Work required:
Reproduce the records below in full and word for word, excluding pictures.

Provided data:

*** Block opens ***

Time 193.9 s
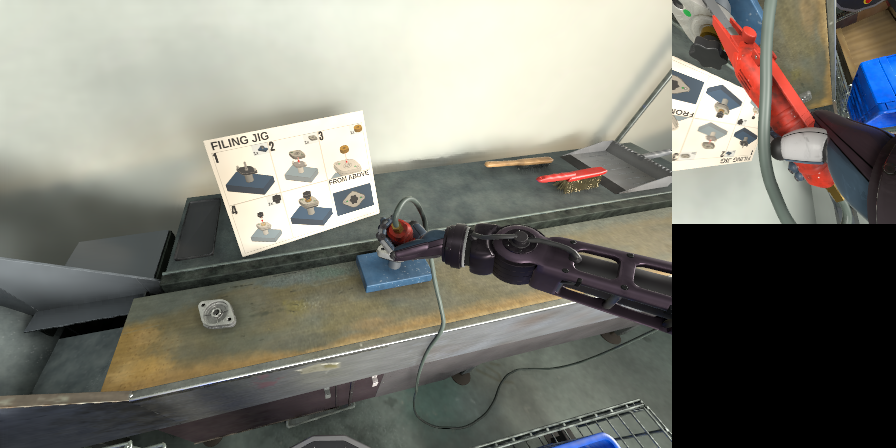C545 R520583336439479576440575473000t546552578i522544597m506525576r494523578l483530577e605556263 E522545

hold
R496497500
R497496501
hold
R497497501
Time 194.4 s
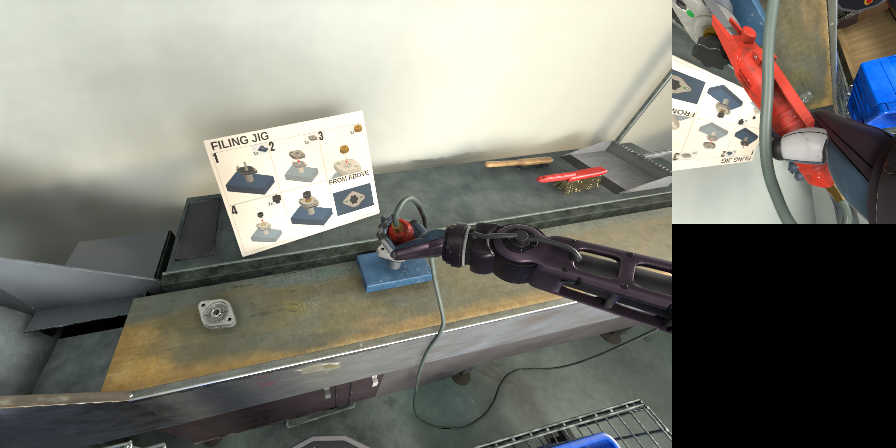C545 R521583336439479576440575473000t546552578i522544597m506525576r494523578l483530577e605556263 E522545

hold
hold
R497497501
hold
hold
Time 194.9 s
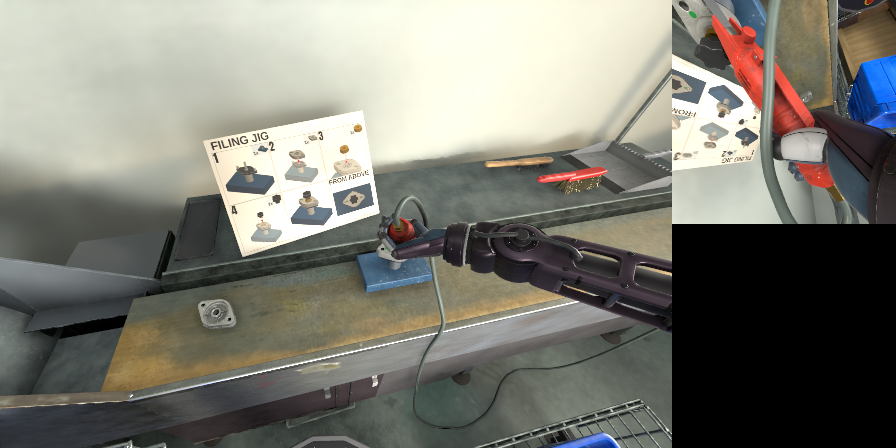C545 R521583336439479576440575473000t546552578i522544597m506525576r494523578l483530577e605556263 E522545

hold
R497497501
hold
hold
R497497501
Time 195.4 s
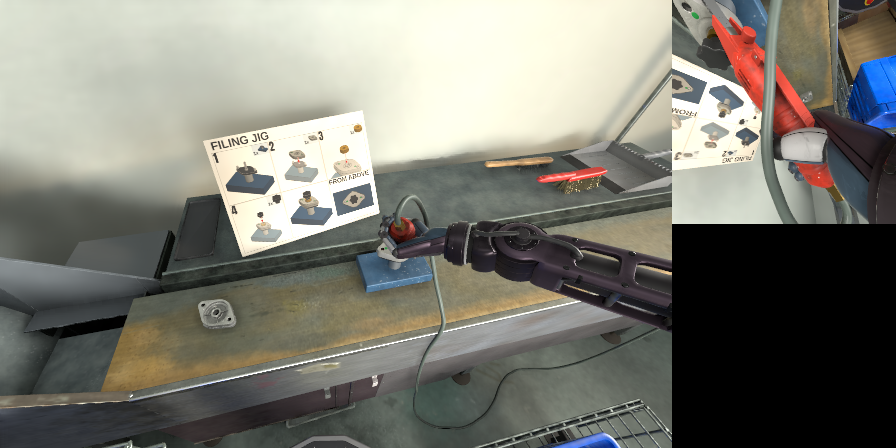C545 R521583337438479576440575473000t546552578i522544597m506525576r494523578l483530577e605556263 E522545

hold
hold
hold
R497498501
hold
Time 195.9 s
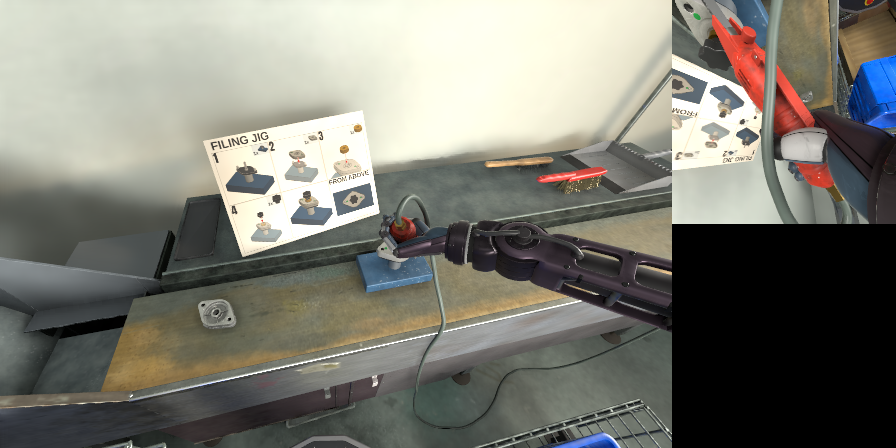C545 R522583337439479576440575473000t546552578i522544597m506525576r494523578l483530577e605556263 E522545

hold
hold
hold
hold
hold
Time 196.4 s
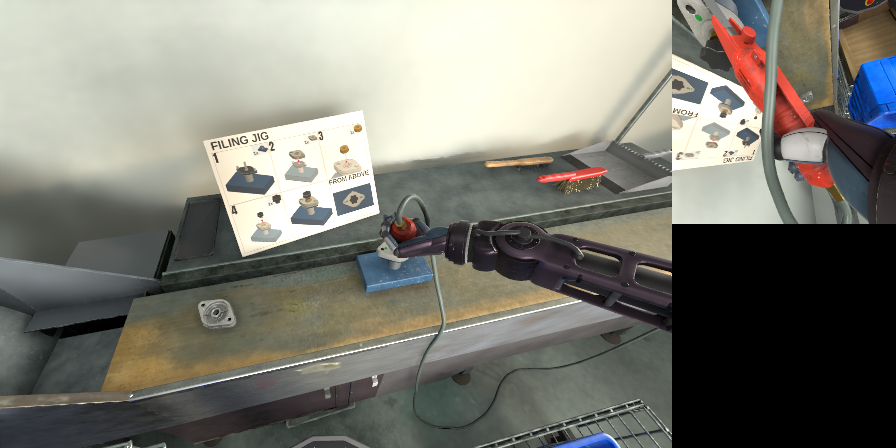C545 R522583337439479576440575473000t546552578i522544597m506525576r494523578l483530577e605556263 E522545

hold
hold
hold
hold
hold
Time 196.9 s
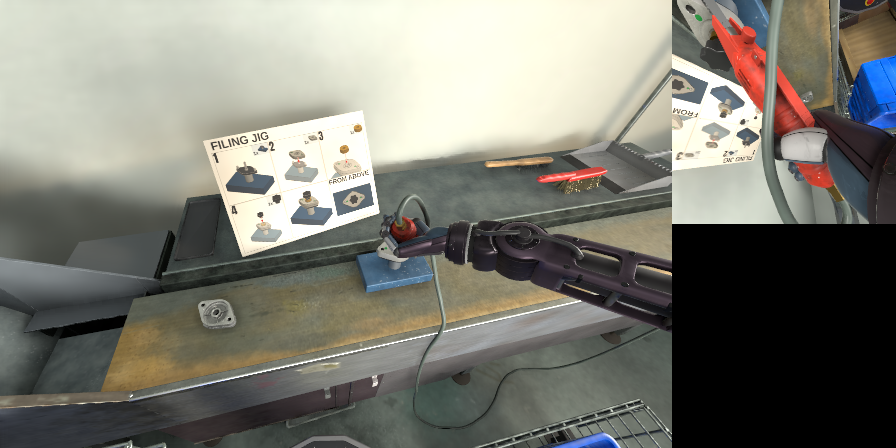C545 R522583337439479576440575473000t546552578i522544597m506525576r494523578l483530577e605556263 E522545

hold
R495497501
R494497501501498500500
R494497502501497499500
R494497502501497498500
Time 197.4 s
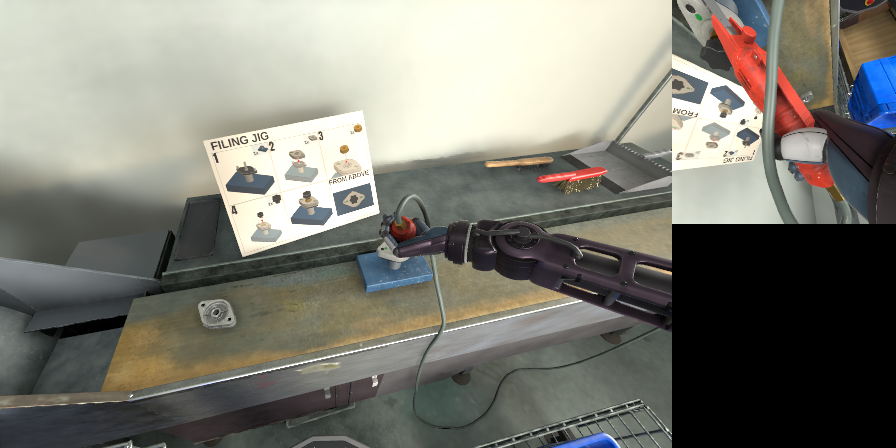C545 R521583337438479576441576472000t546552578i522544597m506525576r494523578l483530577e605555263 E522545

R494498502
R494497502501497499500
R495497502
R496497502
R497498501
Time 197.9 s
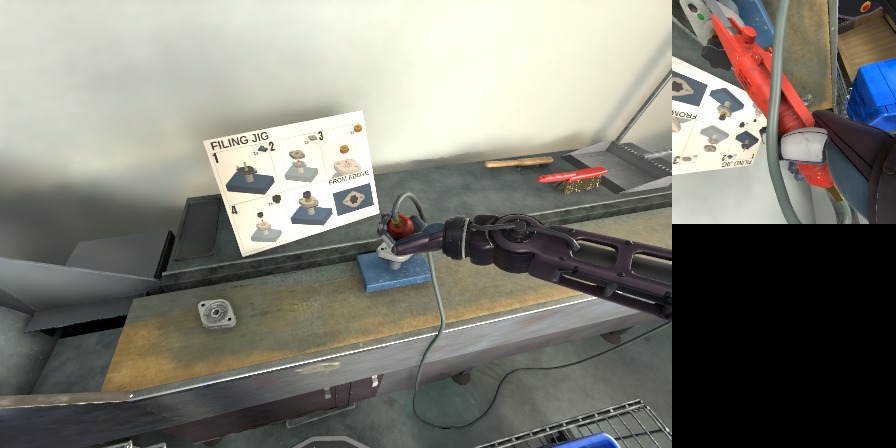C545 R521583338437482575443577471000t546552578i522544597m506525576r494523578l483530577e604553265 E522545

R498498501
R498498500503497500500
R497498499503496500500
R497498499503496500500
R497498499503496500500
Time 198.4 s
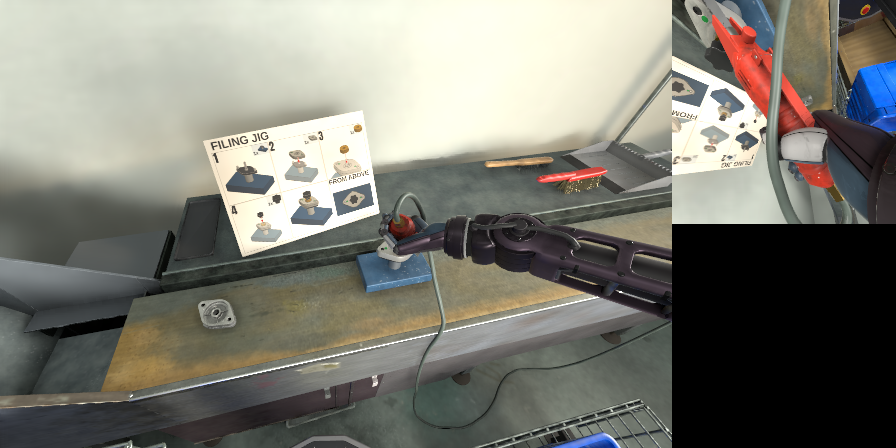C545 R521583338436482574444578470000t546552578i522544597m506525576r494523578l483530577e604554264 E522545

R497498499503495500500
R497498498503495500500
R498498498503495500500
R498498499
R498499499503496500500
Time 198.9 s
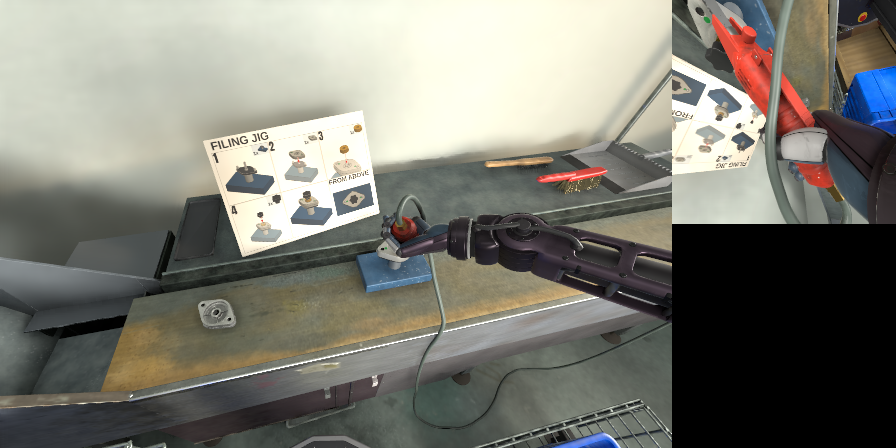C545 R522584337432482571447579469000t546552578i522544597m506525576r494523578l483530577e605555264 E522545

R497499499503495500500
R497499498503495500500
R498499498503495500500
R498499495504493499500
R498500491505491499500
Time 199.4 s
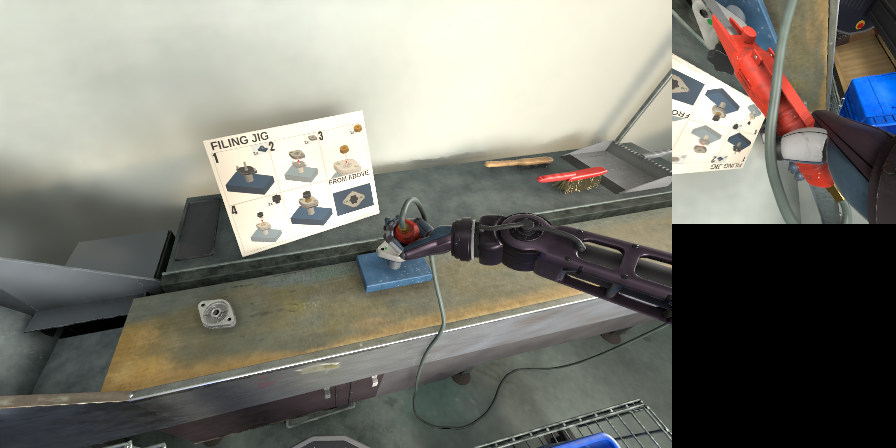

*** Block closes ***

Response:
Time 193.9 s
C545 R520583336439479576440575473000t546552578i522544597m506525576r494523578l483530577e605556263 E522545

hold
R496497500
R497496501
hold
R497497501
Time 194.4 s
C545 R521583336439479576440575473000t546552578i522544597m506525576r494523578l483530577e605556263 E522545

hold
hold
R497497501
hold
hold
Time 194.9 s
C545 R521583336439479576440575473000t546552578i522544597m506525576r494523578l483530577e605556263 E522545

hold
R497497501
hold
hold
R497497501
Time 195.4 s
C545 R521583337438479576440575473000t546552578i522544597m506525576r494523578l483530577e605556263 E522545

hold
hold
hold
R497498501
hold
Time 195.9 s
C545 R522583337439479576440575473000t546552578i522544597m506525576r494523578l483530577e605556263 E522545

hold
hold
hold
hold
hold
Time 196.4 s
C545 R522583337439479576440575473000t546552578i522544597m506525576r494523578l483530577e605556263 E522545

hold
hold
hold
hold
hold
Time 196.9 s
C545 R522583337439479576440575473000t546552578i522544597m506525576r494523578l483530577e605556263 E522545

hold
R495497501
R494497501501498500500
R494497502501497499500
R494497502501497498500
Time 197.4 s
C545 R521583337438479576441576472000t546552578i522544597m506525576r494523578l483530577e605555263 E522545

R494498502
R494497502501497499500
R495497502
R496497502
R497498501
Time 197.9 s
C545 R521583338437482575443577471000t546552578i522544597m506525576r494523578l483530577e604553265 E522545

R498498501
R498498500503497500500
R497498499503496500500
R497498499503496500500
R497498499503496500500
Time 198.4 s
C545 R521583338436482574444578470000t546552578i522544597m506525576r494523578l483530577e604554264 E522545

R497498499503495500500
R497498498503495500500
R498498498503495500500
R498498499
R498499499503496500500
Time 198.9 s
C545 R522584337432482571447579469000t546552578i522544597m506525576r494523578l483530577e605555264 E522545

R497499499503495500500
R497499498503495500500
R498499498503495500500
R498499495504493499500
R498500491505491499500
Time 199.4 s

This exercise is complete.